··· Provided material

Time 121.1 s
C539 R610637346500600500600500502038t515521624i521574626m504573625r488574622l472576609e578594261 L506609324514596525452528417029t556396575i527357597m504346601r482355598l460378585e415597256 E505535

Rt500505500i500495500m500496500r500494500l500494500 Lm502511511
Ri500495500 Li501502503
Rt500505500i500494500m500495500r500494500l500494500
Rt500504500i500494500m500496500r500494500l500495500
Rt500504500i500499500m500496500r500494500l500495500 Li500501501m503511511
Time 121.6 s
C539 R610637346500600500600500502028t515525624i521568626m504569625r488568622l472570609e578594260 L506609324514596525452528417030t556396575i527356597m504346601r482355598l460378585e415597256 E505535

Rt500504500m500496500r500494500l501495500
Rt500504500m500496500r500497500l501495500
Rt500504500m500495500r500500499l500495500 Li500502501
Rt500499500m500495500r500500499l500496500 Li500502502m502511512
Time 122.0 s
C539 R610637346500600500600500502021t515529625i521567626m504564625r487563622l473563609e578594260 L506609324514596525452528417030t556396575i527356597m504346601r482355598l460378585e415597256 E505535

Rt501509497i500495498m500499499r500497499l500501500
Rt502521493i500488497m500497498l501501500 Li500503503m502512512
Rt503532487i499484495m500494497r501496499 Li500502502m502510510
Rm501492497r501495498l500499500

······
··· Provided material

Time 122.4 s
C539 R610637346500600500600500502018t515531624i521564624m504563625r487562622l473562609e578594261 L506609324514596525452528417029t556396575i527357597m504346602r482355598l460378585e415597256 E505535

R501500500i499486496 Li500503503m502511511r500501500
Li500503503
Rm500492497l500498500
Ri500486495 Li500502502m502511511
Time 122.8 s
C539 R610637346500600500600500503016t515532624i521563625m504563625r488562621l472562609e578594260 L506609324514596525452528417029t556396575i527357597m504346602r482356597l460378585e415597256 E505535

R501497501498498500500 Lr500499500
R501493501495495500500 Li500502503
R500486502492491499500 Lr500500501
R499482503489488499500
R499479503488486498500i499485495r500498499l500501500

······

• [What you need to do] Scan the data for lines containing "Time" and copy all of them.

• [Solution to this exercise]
Time 121.1 s
Time 121.6 s
Time 122.0 s
Time 122.4 s
Time 122.8 s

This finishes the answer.